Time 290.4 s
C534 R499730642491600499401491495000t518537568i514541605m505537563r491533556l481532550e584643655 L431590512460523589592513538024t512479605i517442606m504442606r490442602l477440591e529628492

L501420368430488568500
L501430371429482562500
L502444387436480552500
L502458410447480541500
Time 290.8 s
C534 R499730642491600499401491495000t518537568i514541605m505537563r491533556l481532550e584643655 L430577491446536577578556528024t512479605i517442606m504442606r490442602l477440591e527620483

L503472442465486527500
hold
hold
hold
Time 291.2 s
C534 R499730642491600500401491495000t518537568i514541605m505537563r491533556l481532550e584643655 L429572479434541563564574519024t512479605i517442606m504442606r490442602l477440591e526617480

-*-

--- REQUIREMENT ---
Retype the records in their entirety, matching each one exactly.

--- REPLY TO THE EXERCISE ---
Time 290.4 s
C534 R499730642491600499401491495000t518537568i514541605m505537563r491533556l481532550e584643655 L431590512460523589592513538024t512479605i517442606m504442606r490442602l477440591e529628492

L501420368430488568500
L501430371429482562500
L502444387436480552500
L502458410447480541500
Time 290.8 s
C534 R499730642491600499401491495000t518537568i514541605m505537563r491533556l481532550e584643655 L430577491446536577578556528024t512479605i517442606m504442606r490442602l477440591e527620483

L503472442465486527500
hold
hold
hold
Time 291.2 s
C534 R499730642491600500401491495000t518537568i514541605m505537563r491533556l481532550e584643655 L429572479434541563564574519024t512479605i517442606m504442606r490442602l477440591e526617480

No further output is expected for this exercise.